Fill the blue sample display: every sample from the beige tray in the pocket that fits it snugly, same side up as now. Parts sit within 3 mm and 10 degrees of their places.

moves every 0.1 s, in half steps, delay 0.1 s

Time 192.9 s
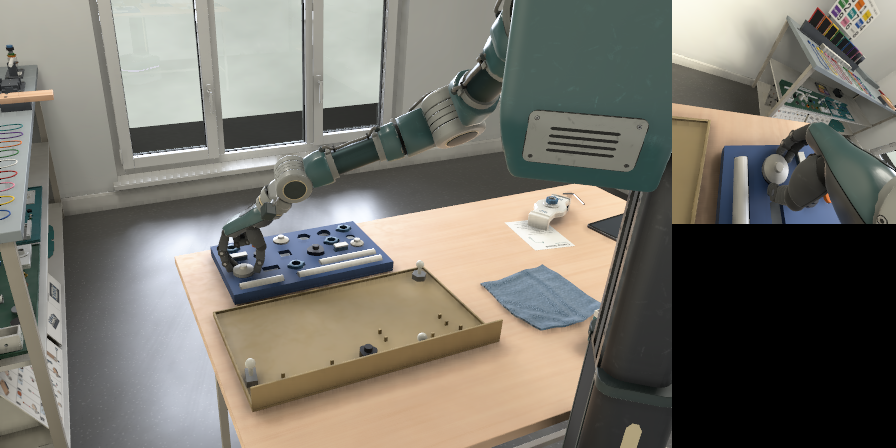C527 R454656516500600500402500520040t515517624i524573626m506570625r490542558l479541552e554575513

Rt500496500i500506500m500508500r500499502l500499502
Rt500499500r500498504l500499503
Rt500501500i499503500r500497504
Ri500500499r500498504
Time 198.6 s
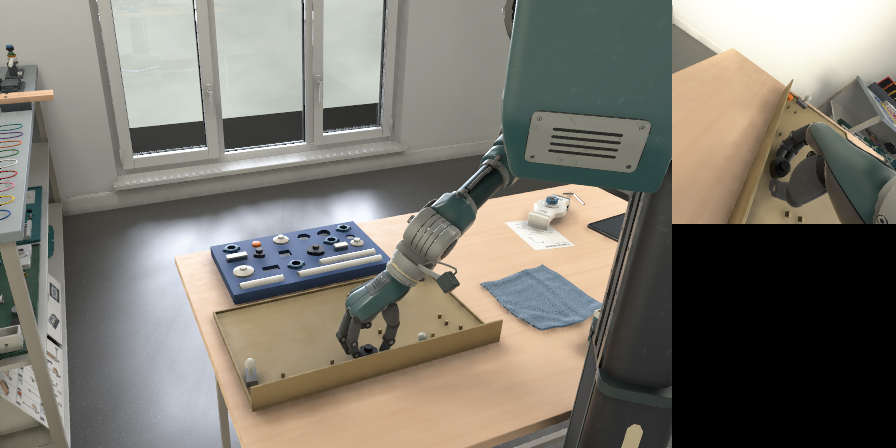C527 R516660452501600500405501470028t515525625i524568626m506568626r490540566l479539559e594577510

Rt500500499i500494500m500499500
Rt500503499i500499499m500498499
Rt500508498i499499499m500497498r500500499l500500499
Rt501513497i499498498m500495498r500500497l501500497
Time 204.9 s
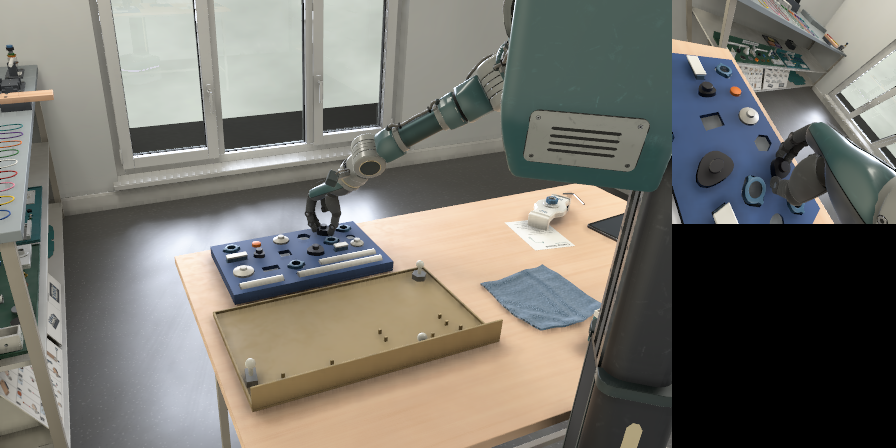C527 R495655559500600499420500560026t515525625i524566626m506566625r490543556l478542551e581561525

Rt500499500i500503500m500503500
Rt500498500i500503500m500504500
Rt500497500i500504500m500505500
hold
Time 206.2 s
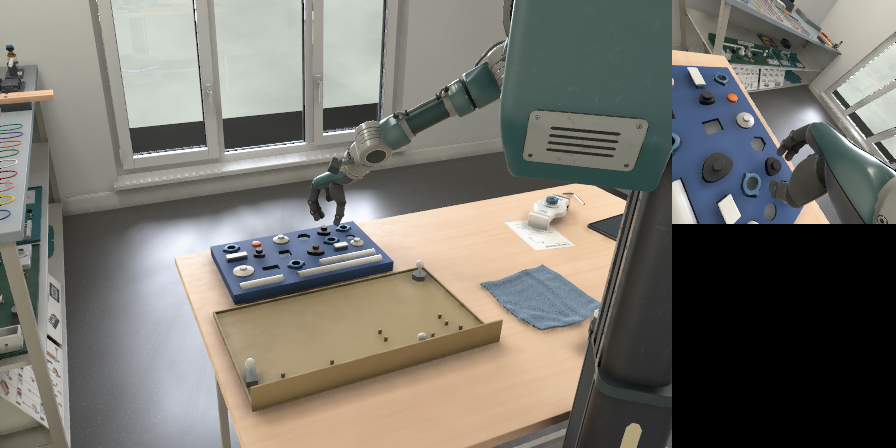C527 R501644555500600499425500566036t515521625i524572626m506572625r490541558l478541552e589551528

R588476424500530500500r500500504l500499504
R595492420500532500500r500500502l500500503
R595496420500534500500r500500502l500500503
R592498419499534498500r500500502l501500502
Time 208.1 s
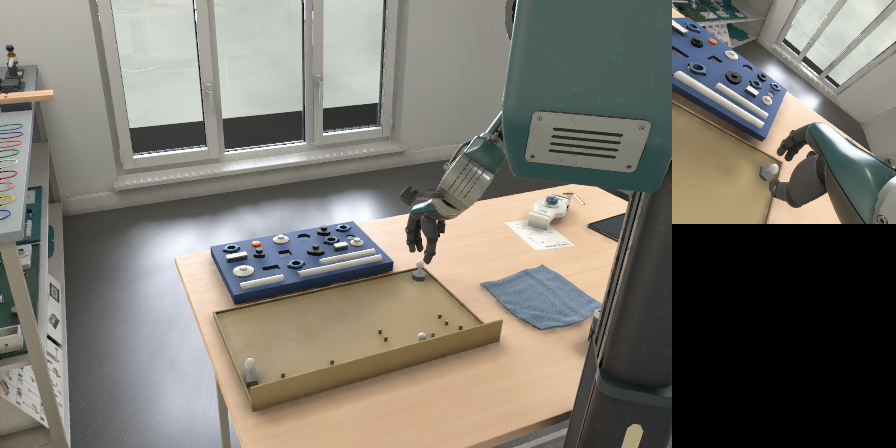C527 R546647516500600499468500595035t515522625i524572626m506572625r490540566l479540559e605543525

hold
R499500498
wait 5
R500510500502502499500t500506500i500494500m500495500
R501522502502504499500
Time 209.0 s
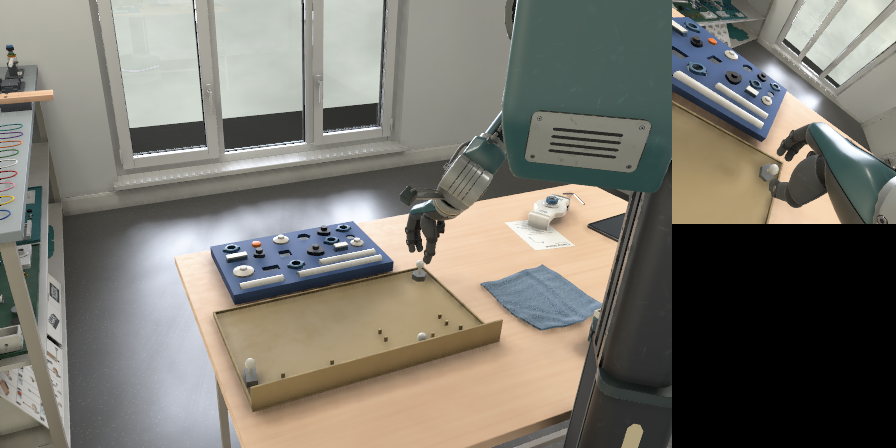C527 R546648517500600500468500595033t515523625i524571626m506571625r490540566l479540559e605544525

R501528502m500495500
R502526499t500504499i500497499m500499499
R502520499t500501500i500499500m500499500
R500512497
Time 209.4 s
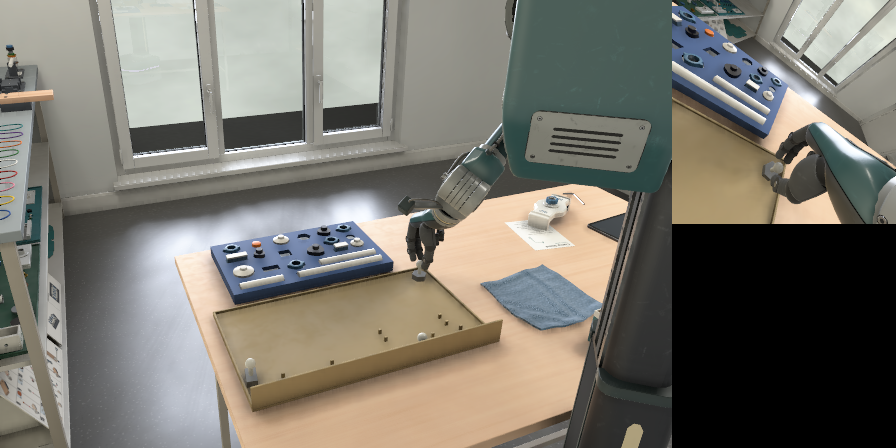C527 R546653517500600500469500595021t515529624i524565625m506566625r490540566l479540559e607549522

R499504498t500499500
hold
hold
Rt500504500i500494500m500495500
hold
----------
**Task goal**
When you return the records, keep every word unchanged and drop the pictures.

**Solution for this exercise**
Fill the blue sample display: every sample from the beige tray in the pocket that fits it snugly, same side up as now. Parts sit within 3 mm and 10 degrees of their places.

moves every 0.1 s, in half steps, delay 0.1 s

Time 192.9 s
C527 R454656516500600500402500520040t515517624i524573626m506570625r490542558l479541552e554575513

Rt500496500i500506500m500508500r500499502l500499502
Rt500499500r500498504l500499503
Rt500501500i499503500r500497504
Ri500500499r500498504
Time 198.6 s
C527 R516660452501600500405501470028t515525625i524568626m506568626r490540566l479539559e594577510

Rt500500499i500494500m500499500
Rt500503499i500499499m500498499
Rt500508498i499499499m500497498r500500499l500500499
Rt501513497i499498498m500495498r500500497l501500497
Time 204.9 s
C527 R495655559500600499420500560026t515525625i524566626m506566625r490543556l478542551e581561525

Rt500499500i500503500m500503500
Rt500498500i500503500m500504500
Rt500497500i500504500m500505500
hold
Time 206.2 s
C527 R501644555500600499425500566036t515521625i524572626m506572625r490541558l478541552e589551528

R588476424500530500500r500500504l500499504
R595492420500532500500r500500502l500500503
R595496420500534500500r500500502l500500503
R592498419499534498500r500500502l501500502
Time 208.1 s
C527 R546647516500600499468500595035t515522625i524572626m506572625r490540566l479540559e605543525

hold
R499500498
wait 5
R500510500502502499500t500506500i500494500m500495500
R501522502502504499500
Time 209.0 s
C527 R546648517500600500468500595033t515523625i524571626m506571625r490540566l479540559e605544525

R501528502m500495500
R502526499t500504499i500497499m500499499
R502520499t500501500i500499500m500499500
R500512497
Time 209.4 s
C527 R546653517500600500469500595021t515529624i524565625m506566625r490540566l479540559e607549522

R499504498t500499500
hold
hold
Rt500504500i500494500m500495500
hold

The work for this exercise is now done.